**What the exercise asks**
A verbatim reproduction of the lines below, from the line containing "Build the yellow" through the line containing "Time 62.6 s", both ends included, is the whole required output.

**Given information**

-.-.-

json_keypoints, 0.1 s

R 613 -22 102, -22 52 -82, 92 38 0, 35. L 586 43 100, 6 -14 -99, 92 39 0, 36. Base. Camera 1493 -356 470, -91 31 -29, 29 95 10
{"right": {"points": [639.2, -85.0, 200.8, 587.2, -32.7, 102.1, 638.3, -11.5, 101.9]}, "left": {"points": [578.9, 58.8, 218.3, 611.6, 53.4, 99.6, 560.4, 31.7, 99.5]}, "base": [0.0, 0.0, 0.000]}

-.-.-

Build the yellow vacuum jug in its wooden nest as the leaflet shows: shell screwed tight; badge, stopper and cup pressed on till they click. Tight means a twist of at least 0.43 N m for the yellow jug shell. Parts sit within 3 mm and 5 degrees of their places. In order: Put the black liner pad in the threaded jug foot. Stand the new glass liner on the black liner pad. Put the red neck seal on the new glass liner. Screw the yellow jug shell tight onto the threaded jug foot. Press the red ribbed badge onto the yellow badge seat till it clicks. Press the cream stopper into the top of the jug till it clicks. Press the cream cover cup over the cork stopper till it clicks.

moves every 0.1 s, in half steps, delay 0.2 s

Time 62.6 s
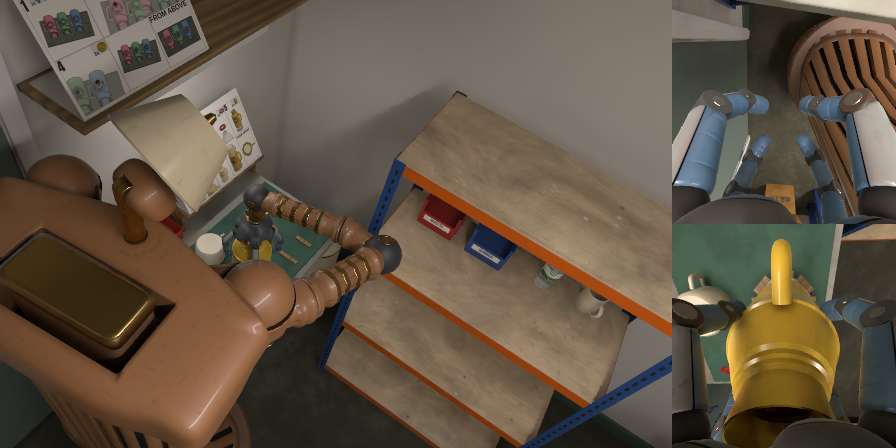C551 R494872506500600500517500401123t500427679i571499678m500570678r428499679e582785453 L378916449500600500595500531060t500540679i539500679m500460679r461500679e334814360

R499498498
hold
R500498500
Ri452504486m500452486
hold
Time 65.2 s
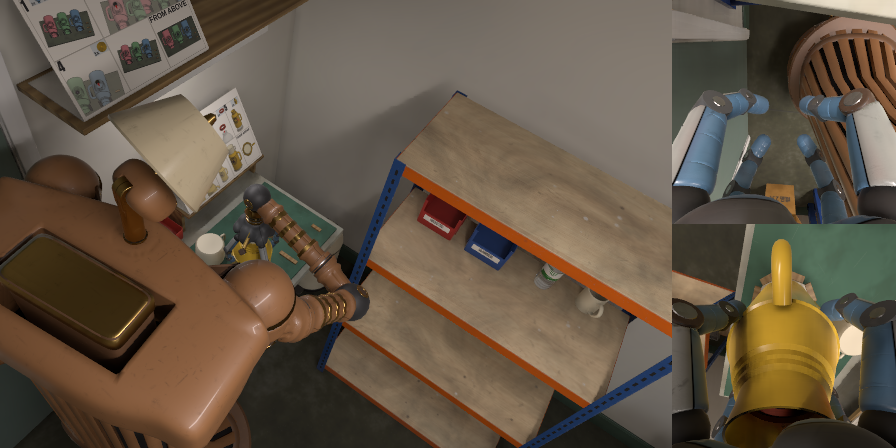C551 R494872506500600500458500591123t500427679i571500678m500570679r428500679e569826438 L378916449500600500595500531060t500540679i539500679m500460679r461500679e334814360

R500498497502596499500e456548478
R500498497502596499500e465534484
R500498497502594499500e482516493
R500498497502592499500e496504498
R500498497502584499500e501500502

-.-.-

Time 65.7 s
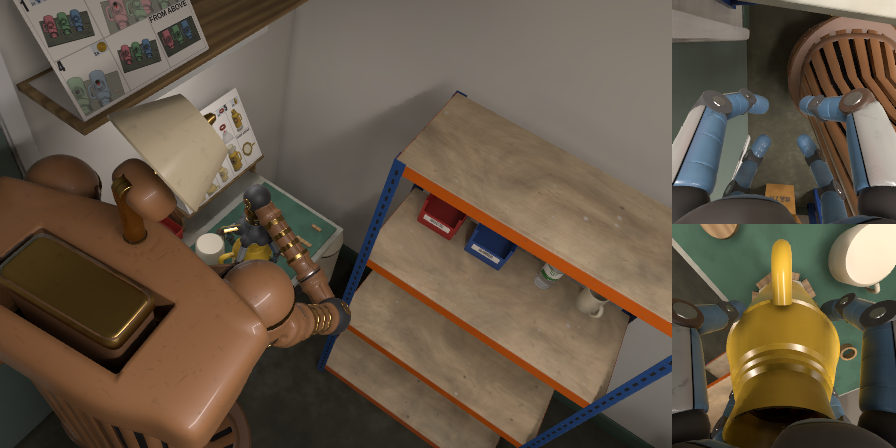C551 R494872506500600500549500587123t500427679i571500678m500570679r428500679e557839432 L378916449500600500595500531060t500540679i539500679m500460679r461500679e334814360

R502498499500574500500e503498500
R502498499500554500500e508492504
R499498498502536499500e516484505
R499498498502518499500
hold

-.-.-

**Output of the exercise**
Build the yellow vacuum jug in its wooden nest as the leaflet shows: shell screwed tight; badge, stopper and cup pressed on till they click. Tight means a twist of at least 0.43 N m for the yellow jug shell. Parts sit within 3 mm and 5 degrees of their places. In order: Put the black liner pad in the threaded jug foot. Stand the new glass liner on the black liner pad. Put the red neck seal on the new glass liner. Screw the yellow jug shell tight onto the threaded jug foot. Press the red ribbed badge onto the yellow badge seat till it clicks. Press the cream stopper into the top of the jug till it clicks. Press the cream cover cup over the cork stopper till it clicks.

moves every 0.1 s, in half steps, delay 0.2 s

Time 62.6 s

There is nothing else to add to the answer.